Using Replication-Related Techniques to Examine the Significance of Fabrics in Mississippian Society
|Title||Using Replication-Related Techniques to Examine the Significance of Fabrics in Mississippian Society|
|Publication Type||Journal Article|
|Year of Publication||2011|
|Keywords||Mississippian societies, replication stidues, southeastern North America, Textiles|
Fabrics and other fiber perishables only rarely survive in the archaeological record. To supplement analysis of physical remains, archaeologists have found that replication and related techniques can be useful in many ways. This paper focuses on the role of smaller-scale studies in investigating hypotheses about the significance of fabrics in southeastern North America between about 1000 and 400 years ago, as well as noting ways in which replication-related studies might provide additional useful information in proving or disproving particular hypotheses.
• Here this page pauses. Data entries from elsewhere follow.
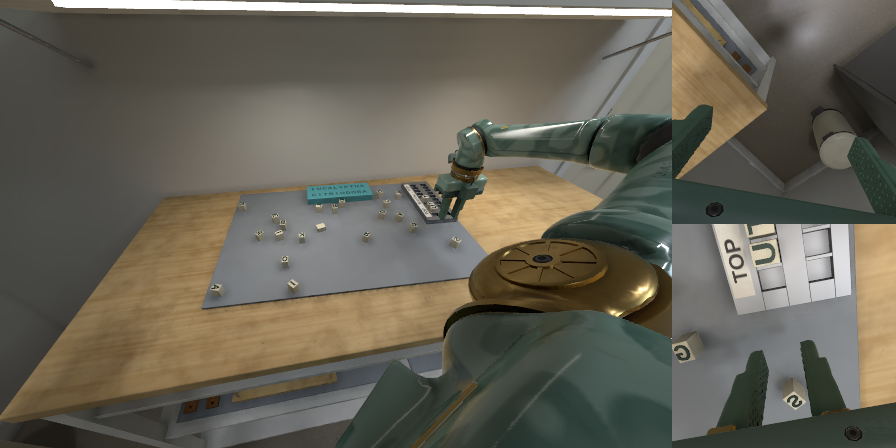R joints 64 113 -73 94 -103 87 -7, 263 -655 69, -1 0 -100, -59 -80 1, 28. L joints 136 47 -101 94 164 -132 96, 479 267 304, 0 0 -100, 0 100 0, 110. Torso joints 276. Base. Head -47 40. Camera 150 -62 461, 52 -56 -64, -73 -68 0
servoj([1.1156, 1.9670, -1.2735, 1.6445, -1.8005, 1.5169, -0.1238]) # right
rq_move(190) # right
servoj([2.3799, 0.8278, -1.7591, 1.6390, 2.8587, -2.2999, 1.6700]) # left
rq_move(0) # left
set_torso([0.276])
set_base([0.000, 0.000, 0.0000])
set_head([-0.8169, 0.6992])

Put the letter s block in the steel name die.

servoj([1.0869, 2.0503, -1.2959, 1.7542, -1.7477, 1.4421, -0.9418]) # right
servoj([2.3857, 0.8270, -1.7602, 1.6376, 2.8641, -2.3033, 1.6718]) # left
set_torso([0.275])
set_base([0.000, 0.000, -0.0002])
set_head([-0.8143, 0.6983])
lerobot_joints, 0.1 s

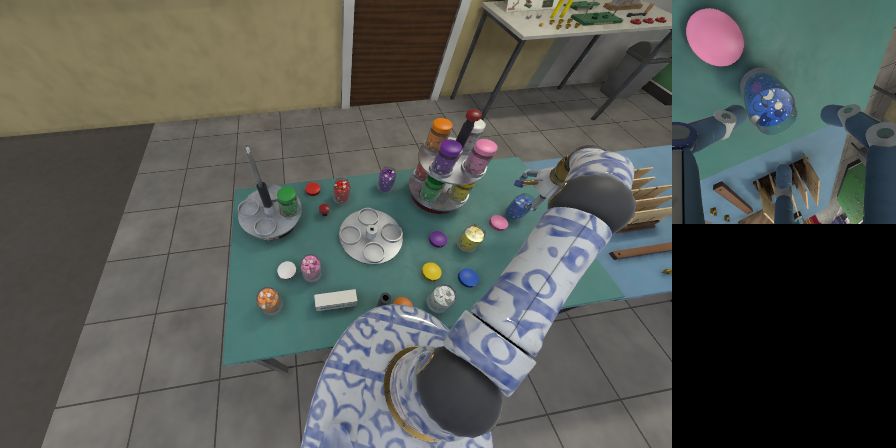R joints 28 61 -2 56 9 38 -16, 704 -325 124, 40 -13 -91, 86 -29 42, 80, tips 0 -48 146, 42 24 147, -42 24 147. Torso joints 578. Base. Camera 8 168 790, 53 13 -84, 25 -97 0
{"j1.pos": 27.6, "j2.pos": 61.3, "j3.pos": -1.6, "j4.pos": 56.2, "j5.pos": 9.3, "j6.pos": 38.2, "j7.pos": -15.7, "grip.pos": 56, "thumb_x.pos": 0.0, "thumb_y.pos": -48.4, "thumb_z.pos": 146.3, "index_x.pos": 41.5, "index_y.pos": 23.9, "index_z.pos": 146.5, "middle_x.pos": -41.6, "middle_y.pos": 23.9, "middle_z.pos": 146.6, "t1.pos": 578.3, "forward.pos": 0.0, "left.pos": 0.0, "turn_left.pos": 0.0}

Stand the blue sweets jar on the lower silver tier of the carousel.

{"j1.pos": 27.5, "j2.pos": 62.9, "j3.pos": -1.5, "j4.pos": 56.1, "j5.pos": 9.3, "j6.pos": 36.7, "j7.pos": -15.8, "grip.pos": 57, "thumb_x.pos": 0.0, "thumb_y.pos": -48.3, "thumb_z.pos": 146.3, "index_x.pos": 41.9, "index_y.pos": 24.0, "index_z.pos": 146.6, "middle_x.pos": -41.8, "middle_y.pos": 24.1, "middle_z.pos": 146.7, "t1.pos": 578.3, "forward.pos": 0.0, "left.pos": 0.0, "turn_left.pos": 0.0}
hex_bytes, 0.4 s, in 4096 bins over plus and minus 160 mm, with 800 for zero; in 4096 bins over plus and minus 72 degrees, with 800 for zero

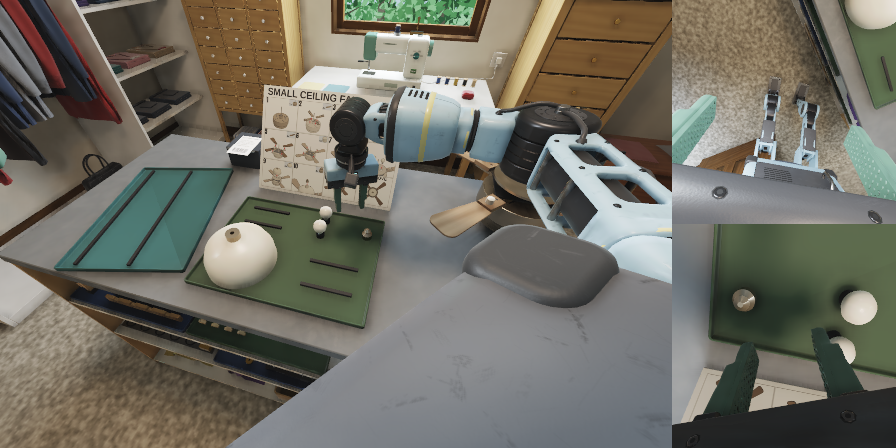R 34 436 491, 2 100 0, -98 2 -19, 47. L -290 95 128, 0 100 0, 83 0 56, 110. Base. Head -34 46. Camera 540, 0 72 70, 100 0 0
As one case study, I discuss how replication-related techniques assisted me in learning more about fabrics made and used around 700 years ago in a particular Mississippian village, including something of their social and economic significance, as well as what sorts of useful information about Mississippian fabrics might be derived through additional work along these lines. Replication-related experimentation can provide important information about the time and skill required to produce particular fabrics, and thus about the socioeconomic significance of such materials and their production within a particular community. To avoid misleading results, however, large-scale projects and multiple experiments are recommended.